Move from one-off Codex use to a reusable project collaboration workflow
For users who can already complete small one-off Codex tasks, this course helps you place Codex into project rules, team collaboration, and lightweight automation workflows so your usage becomes stable, controlled, and reusable.
Be able to judge which information belongs in the current prompt and which should become long-term project rules.
A classification table with 10 pieces of information, including the category and reason for each item.
Be able to write a short, executable, not overcomplicated AGENTS.md for a project.
A minimum AGENTS.md draft of 300-600 words, plus an explanation of the purpose of each section.
Be able to decide where current task instructions, long-term project rules, and Codex runtime configuration should go.
A four-category ownership table containing the original content, destination, and reason.
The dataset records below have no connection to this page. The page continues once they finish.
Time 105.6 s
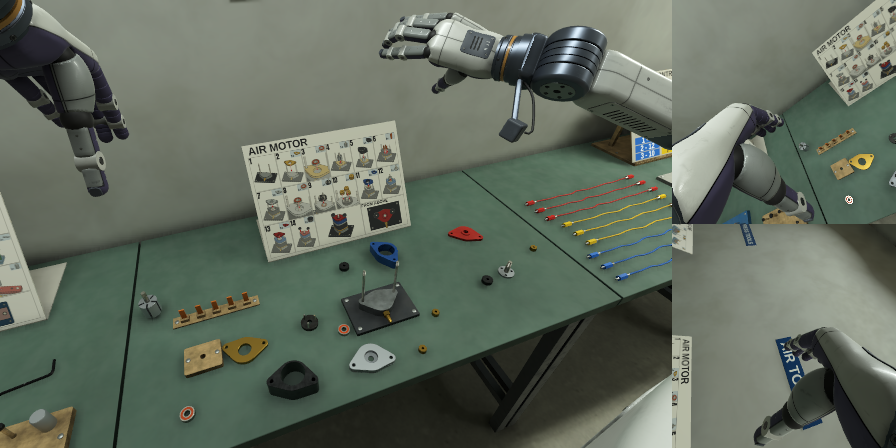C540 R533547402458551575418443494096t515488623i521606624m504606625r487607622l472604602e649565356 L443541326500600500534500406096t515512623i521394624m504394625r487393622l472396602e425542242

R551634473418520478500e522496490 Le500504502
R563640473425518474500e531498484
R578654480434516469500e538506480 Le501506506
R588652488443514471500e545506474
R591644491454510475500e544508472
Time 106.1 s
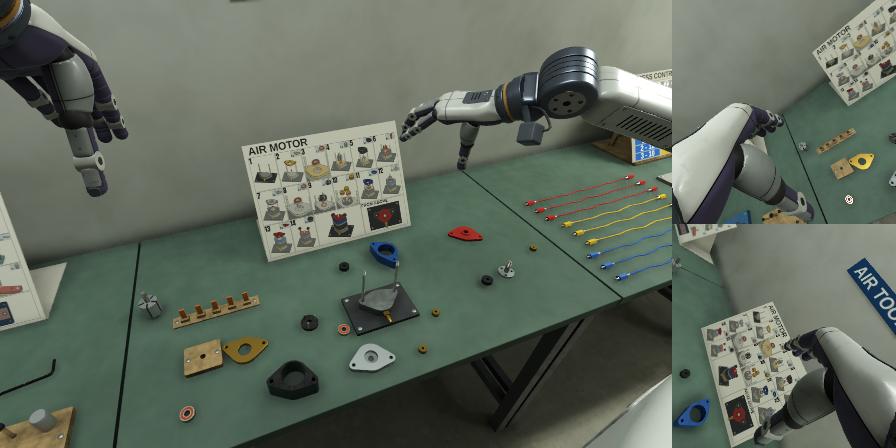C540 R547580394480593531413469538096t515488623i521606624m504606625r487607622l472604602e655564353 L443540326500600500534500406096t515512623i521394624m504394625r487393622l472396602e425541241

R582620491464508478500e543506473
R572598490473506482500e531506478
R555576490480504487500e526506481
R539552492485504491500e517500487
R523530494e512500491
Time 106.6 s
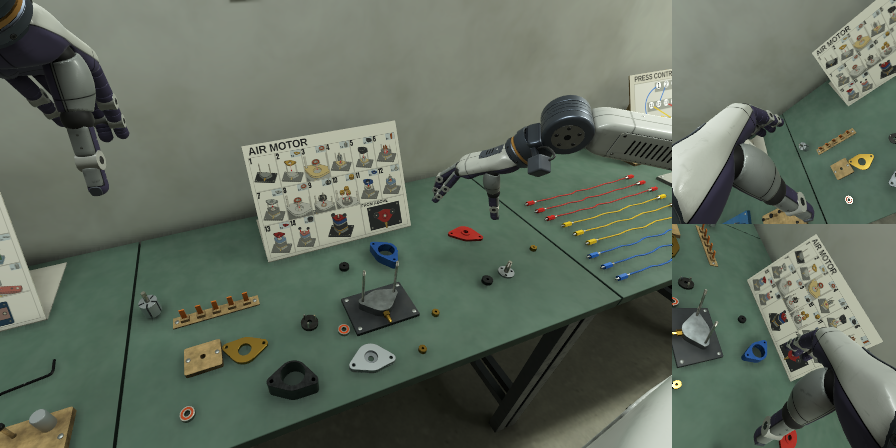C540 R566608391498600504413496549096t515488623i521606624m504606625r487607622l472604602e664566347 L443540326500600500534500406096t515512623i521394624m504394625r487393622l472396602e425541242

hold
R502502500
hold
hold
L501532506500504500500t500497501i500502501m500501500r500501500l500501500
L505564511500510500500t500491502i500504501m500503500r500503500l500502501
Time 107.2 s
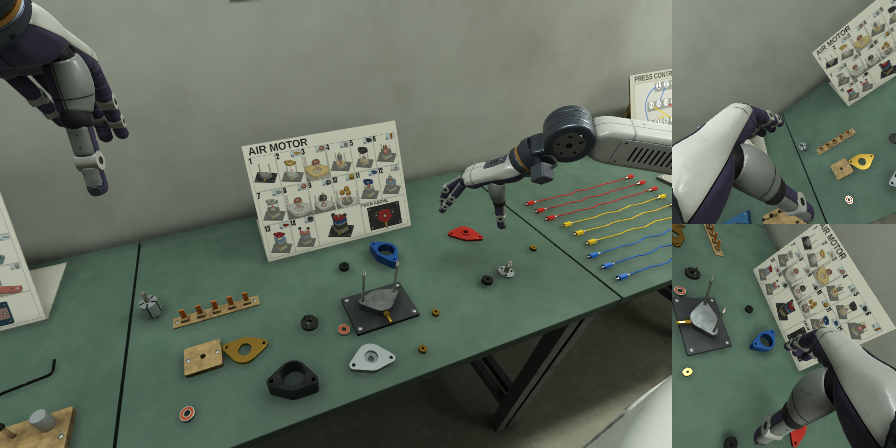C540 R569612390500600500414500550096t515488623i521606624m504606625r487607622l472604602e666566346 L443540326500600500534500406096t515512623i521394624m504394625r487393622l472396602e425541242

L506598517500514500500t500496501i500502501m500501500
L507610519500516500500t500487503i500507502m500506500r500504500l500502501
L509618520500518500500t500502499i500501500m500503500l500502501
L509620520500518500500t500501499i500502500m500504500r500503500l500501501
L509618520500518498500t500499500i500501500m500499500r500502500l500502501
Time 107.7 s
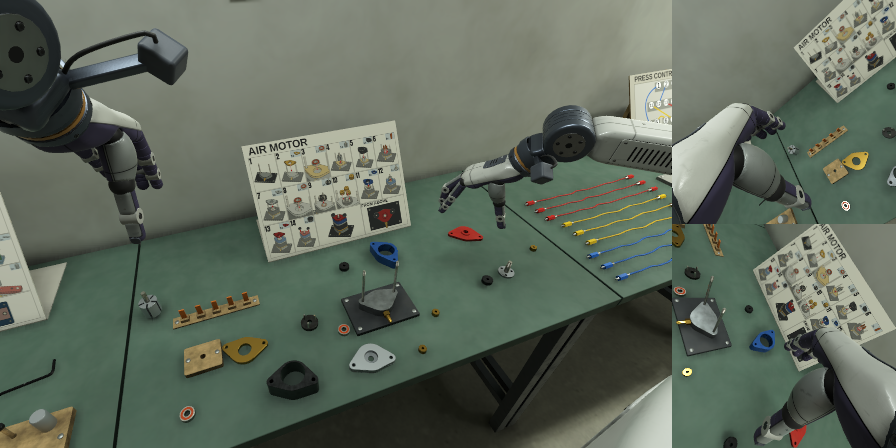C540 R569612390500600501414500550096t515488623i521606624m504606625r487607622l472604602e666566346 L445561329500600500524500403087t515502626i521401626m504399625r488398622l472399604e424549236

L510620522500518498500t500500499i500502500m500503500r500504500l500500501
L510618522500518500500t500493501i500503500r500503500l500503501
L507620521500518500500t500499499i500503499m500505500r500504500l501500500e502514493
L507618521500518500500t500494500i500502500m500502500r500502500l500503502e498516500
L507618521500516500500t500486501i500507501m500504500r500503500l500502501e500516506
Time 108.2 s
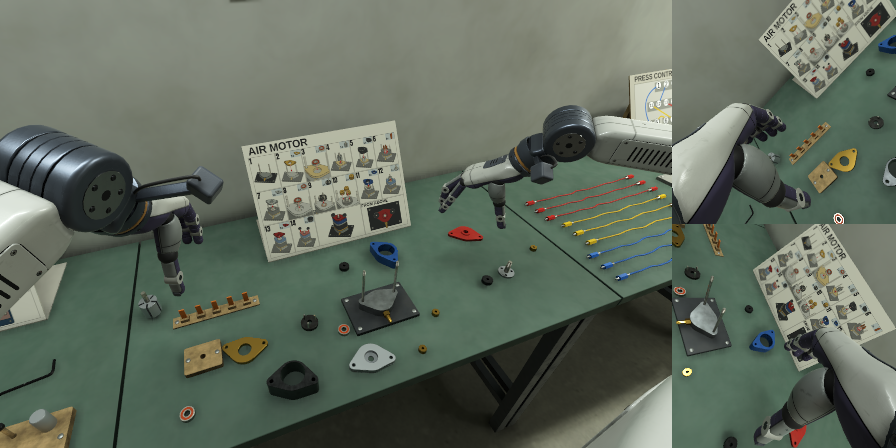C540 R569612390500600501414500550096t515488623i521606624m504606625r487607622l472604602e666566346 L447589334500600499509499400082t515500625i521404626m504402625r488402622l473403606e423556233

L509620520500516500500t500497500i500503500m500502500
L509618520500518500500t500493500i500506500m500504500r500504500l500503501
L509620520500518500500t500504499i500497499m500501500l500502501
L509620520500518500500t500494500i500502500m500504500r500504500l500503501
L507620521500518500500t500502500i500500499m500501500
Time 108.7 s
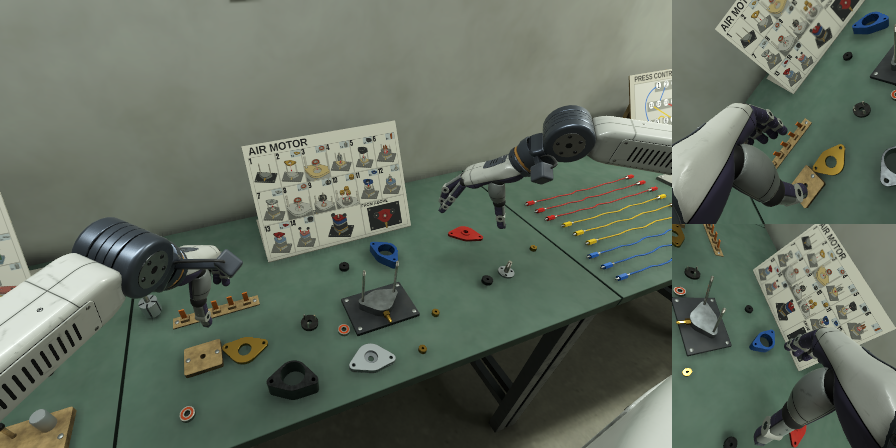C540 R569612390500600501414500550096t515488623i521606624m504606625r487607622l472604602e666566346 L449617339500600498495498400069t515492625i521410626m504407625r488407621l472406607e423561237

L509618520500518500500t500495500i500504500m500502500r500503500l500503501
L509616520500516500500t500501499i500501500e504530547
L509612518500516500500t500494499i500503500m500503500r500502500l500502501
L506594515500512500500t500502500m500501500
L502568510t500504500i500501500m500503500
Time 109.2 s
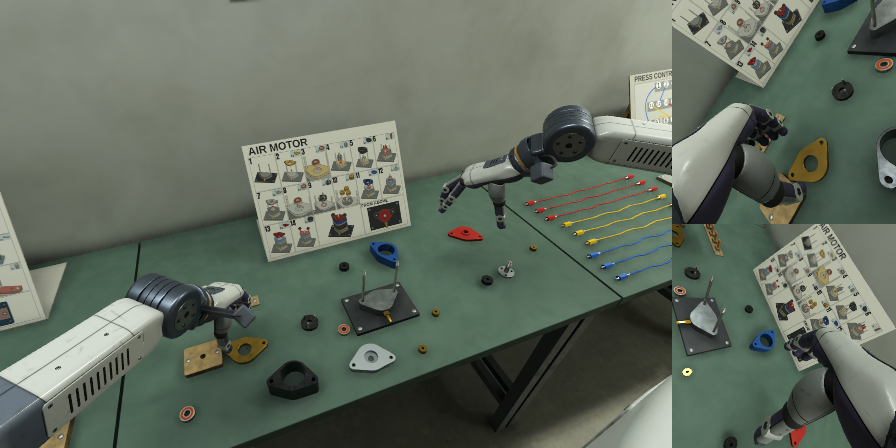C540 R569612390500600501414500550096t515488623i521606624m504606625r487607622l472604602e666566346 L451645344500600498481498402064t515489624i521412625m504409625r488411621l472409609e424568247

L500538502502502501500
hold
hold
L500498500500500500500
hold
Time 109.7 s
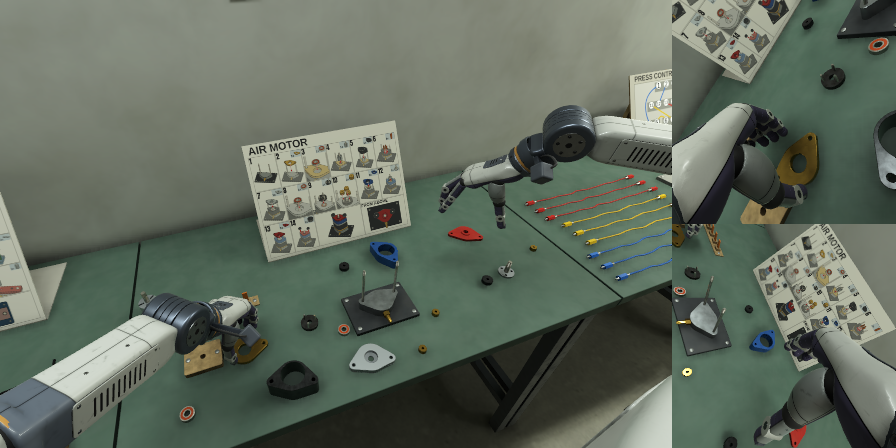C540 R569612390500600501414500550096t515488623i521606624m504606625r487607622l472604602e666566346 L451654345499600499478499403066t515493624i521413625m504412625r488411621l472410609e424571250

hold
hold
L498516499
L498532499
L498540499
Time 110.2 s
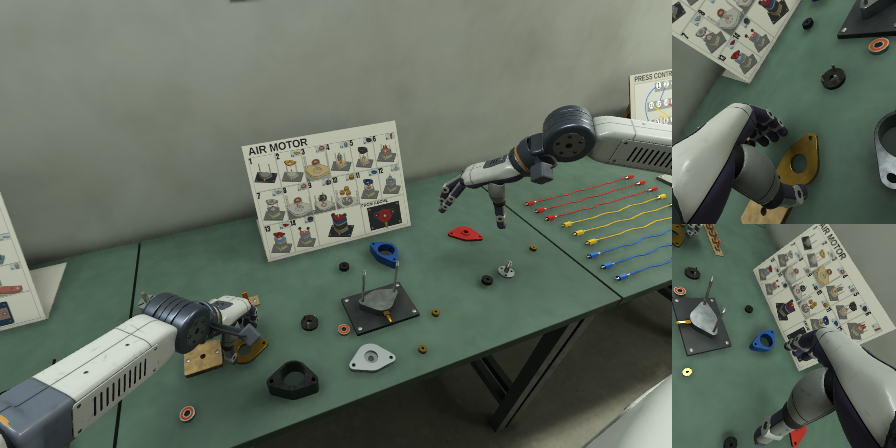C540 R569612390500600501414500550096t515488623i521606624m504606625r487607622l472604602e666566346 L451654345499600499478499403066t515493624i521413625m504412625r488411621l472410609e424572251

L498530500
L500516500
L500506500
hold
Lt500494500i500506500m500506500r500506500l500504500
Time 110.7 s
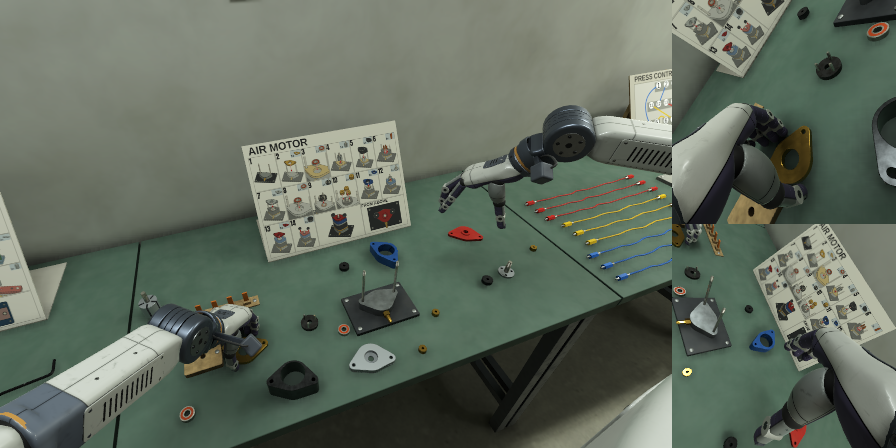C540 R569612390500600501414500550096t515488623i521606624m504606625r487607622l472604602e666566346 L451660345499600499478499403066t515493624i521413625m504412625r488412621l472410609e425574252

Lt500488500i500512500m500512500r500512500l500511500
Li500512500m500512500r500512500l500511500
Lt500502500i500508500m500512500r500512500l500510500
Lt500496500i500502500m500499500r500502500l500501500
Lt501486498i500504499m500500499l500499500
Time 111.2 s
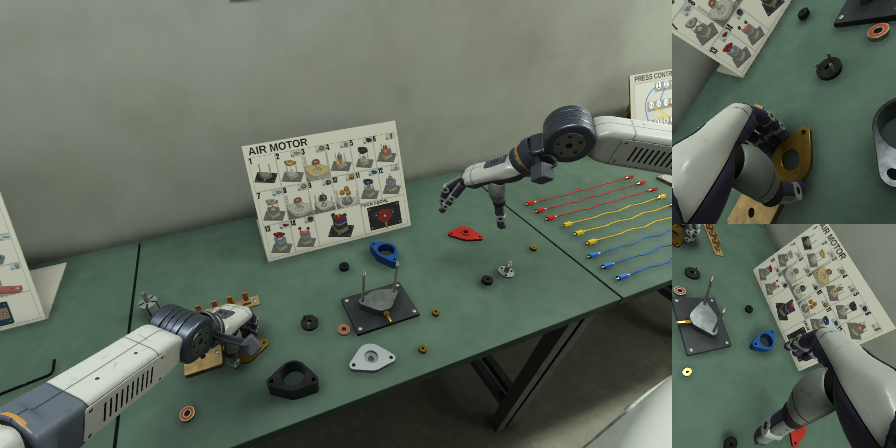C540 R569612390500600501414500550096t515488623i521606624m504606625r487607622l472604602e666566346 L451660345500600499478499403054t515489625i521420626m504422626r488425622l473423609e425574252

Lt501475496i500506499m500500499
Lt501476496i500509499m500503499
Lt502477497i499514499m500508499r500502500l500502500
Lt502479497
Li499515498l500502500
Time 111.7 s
Be able to use a short project brief to help Codex understand structure, commands, tests, key files, and restricted areas.
A project context checklist, plus 2-3 points you think Codex is most likely to misunderstand.
Be able to choose a Codex usage environment based on code access, runtime needs, collaboration needs, and risk.
An environment selection table for 6 task scenarios, including recommended environment, reason, risk, and validation method.
Be able to rewrite human tasks from issues, PRs, Slack, or Linear into Codex instructions that are executable, verifiable, and clearly scoped.
The original team task, the rewritten Codex task instruction, and the context, scope, and acceptance criteria you added.
Be able to judge whether a Codex task is suitable for automation based on stability, repetition, risk, and verifiability.
An automation suitability judgment table for 6 tasks.
Be able to design a low-risk Codex automation task using six elements: input, action, output, permission, validation, and rollback.
A lightweight automation task design checklist.
Be able to distinguish suitable scenarios for AGENTS.md, Skills, MCP, Plugins, and Subagents, and avoid stacking complex capabilities too early.
An extension capability selection table for 8 scenarios, including the choice, reason, and why not to use something else.
Be able to create long-term Codex usage rules for personal or team permissions, cost, version changes, code review, and knowledge updates.
A long-term Codex usage rulebook with 6-10 rules and the execution method for each rule.